НОВАЯ, СЕМЕЙНАЯ ЖИЗНЬ.

   Нашлось два места, и оба получили желанные направления в Минск:
   Виталий на одно из крупнейших предприятий: Минский камвольный комбинат, на должность инженера-конструктора. Нина на маленькую фабрику женского белья, на такую же должность.
   Приехав в Минск, большой, чужой город, мы так же, как и Нина чувствовали себя одиноко и довольно часто встречались с ней.
   Нина жила в женском рабочем общежитии.
   До этого мне приходилось бывать только в студенческих общежитиях, где жили молодые, полные надежд девушки, которые бегали на свидания, учились, имели друзей и подруг и были уверены, что всё самое лучшее впереди.
   Костёр их жизни пылал ярким пламенем!
   В рабочих женских общежитиях в основном жили неудачницы, а в мужских — алкоголики.
   Обитательницы женских рабочих общежитий наполовину состояли из некрасивых, озлобленных недалёких увядающих или увядших старых дев. Не в том смысле, что они девственницы, а в том, что они не обзавелись семьёй.
   В цивилизованном мире свободная женщина — это обычное явление.
   В Советском Союзе — это большой порок.
   Первый вопрос при встрече неизменно был: «Ну, что слышно, замуж не вышла?»
   В костёр жизни одиночек из женских рабочих общежитий попадает так мало впечатлений и радостных событий, что он тлеет вонючим едким дымом, который ест глаза и никого не согревает.
   Иногда в таком общежитии живут развесёлые девицы, которым терять нечего.
   У них часто гостят алкоголики из соседнего мужского общежития. Любовь состоит из пьянок, драк, шума и застольных песен до полуночи. Поэтому несчастным старым девам покоя нет.

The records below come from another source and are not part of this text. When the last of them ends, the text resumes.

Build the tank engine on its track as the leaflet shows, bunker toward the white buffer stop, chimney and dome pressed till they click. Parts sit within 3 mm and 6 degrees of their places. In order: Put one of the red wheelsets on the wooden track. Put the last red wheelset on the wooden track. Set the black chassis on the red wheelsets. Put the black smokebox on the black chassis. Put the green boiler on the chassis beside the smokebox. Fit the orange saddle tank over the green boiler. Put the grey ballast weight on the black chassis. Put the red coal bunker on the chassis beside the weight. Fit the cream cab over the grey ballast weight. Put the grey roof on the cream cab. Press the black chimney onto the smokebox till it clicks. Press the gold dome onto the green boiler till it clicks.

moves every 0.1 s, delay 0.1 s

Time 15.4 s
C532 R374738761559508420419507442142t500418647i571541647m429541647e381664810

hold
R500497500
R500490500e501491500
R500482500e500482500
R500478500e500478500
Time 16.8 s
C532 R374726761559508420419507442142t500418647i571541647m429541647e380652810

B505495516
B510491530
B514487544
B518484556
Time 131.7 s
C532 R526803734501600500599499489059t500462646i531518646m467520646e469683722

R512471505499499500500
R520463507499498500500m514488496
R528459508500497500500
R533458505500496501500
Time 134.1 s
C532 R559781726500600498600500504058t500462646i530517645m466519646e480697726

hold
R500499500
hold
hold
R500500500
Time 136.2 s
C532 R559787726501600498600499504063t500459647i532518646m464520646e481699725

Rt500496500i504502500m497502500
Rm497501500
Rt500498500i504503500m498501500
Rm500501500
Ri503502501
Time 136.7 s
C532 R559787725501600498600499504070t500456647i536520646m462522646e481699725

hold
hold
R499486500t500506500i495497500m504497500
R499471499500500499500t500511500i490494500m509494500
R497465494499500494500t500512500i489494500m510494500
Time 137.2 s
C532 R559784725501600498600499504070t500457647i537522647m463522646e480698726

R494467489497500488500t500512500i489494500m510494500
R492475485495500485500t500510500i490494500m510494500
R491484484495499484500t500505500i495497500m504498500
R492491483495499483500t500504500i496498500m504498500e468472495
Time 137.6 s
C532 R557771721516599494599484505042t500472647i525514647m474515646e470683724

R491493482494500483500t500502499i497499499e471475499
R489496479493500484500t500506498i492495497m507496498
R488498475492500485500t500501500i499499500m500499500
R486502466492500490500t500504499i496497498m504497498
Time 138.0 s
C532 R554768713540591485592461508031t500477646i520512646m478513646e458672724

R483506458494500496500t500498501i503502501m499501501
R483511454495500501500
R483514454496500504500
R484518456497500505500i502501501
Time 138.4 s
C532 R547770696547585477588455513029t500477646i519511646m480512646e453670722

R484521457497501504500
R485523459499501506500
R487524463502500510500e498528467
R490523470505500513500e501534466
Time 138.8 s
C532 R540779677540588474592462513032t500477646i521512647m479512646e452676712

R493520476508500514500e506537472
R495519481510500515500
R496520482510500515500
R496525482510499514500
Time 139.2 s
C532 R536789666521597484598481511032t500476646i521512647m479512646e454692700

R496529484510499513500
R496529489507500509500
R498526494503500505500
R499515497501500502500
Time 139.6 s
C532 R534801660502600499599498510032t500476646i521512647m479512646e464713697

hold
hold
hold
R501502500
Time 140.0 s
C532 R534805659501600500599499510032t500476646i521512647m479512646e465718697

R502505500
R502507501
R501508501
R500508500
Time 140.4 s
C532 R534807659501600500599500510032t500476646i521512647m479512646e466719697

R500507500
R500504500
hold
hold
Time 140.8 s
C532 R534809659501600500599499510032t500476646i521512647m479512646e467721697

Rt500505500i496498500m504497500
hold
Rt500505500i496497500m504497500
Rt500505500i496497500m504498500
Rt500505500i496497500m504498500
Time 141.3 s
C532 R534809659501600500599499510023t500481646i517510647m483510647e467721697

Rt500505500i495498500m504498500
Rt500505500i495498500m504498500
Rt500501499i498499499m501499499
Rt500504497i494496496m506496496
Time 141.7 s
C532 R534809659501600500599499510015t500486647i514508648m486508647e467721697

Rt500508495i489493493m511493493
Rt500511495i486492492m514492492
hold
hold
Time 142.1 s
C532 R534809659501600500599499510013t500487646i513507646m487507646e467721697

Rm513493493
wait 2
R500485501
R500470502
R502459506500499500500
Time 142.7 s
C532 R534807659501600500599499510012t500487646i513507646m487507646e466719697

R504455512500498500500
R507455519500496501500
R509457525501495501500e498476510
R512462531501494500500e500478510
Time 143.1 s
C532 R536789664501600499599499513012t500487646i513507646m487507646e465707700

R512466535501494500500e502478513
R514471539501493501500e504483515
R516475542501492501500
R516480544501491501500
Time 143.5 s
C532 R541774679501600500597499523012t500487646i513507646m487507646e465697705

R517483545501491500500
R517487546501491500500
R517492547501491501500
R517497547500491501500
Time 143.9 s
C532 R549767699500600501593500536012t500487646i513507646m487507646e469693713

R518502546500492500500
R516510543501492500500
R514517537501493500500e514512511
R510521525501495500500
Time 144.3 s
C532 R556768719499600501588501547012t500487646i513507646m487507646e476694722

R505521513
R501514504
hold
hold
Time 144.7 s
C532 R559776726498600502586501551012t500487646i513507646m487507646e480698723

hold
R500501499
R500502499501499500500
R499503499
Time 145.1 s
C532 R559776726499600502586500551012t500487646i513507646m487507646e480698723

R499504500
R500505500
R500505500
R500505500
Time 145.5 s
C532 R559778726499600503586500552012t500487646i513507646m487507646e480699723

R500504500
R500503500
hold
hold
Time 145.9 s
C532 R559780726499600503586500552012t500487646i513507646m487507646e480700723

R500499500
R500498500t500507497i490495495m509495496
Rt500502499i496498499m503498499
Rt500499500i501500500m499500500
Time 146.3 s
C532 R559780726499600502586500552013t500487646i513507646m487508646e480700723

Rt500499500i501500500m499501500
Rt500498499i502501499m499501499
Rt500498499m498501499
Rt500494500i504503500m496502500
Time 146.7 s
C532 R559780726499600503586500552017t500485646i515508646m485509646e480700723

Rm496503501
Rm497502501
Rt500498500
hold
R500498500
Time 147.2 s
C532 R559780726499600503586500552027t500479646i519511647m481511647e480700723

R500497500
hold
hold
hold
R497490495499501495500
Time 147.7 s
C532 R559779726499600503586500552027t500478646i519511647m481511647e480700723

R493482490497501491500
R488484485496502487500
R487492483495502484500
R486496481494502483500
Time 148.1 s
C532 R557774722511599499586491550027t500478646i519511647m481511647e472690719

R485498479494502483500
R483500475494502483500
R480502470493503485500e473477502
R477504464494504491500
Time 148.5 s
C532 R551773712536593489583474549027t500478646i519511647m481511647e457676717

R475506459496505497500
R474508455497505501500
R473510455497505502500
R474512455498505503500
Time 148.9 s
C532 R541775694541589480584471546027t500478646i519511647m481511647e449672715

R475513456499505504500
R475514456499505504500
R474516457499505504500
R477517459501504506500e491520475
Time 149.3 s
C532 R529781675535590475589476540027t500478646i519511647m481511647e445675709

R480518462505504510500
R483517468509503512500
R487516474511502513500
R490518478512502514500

   Не малую роль играли вахтёрши, сидящие у входа. Где их только подбирали!
   Это настоящие драконы в юбках, к тому же со змеиными языками профессиональных сплетниц.
   При таких блюстительницах нравственности, даже красавицы могут умереть старыми девственницами. После одиннадцати наступал мёртвый сезон: нельзя ни туда ни обратно!
   Перед такой «тётей Дусей» бедные девушки гнулись в три погибели и баловали большими и мелкими взятками, стыдливо называя их подарками.
   Общежитие, где жила Нина, принадлежало мелкой фабрике, и было особо убогим, безрадостным, исключительно женским и не оборудованным для процветания.
   В комнатах со спартанскими коечками и примитивнишими тумбочками гнездилось по 5-6 человек с разными навечно устоявшимися характерами.
   Общими у них были только тоска, одиночество и жалкое серое прозябание.
   Каждая относилась к такой жизни по-разному.
   Нередко, вынужденные годами жить рядом они становились врагами и отравляли друг другу жизнь.
   Нина, однако, не отчаивалась. Проработав неделю, она уезжала на выходные к родным в свою деревню.
   Но, тем не менее, каждое наше посещение было для нас троих маленьким праздником, особенно для Нины, так как скрашивало одиночество и заполняло свободное время.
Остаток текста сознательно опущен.